Feature Article

Destiny 2: Beyond Light Early Review Impressions

Beyond Light streamlines some elements of Destiny 2 and adds a new destination and new powers--but so far, it's the storytelling that is most improved.

Ever since the release of the Forsaken expansion in 2018, developer Bungie has been shifting its focus with Destiny 2, emphasizing building up its world and telling more character-driven stories that are important to that world's progress. I've only spent a couple of days with the Beyond Light expansion, but so far it demonstrates Bungie's new direction better than any content the developer has released to date. The campaign of Beyond Light in particular might be the best version of Destiny 2 storytelling, thanks to an emphasis on characters that makes its run-and-gun missions feel more meaningful than they have in past iterations.

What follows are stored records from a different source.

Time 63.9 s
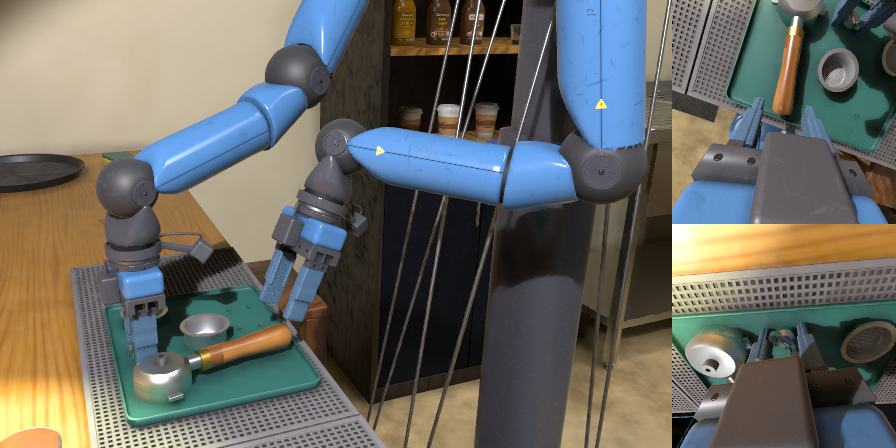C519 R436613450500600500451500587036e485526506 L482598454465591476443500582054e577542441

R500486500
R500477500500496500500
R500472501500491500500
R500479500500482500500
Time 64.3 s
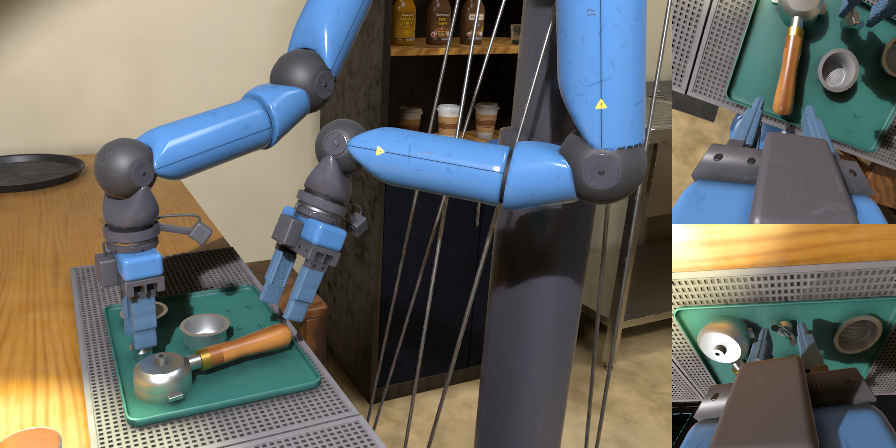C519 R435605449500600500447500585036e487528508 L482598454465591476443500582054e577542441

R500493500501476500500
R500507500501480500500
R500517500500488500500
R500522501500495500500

Beyond Light continues the story of the arrival of the Darkness, a powerful, unknown enemy force, to the solar system. We've been hearing about the Darkness since the first days of Destiny, but now we finally know what it is. So far, it hasn't been an enemy so much as a seductive force, encouraging the people of the solar system to stray from the benevolent Traveler and the power it's granted players since the first game. We finally get to try this new power, but the story campaign of Beyond Light has characters constantly wondering if the risks are worth the benefits.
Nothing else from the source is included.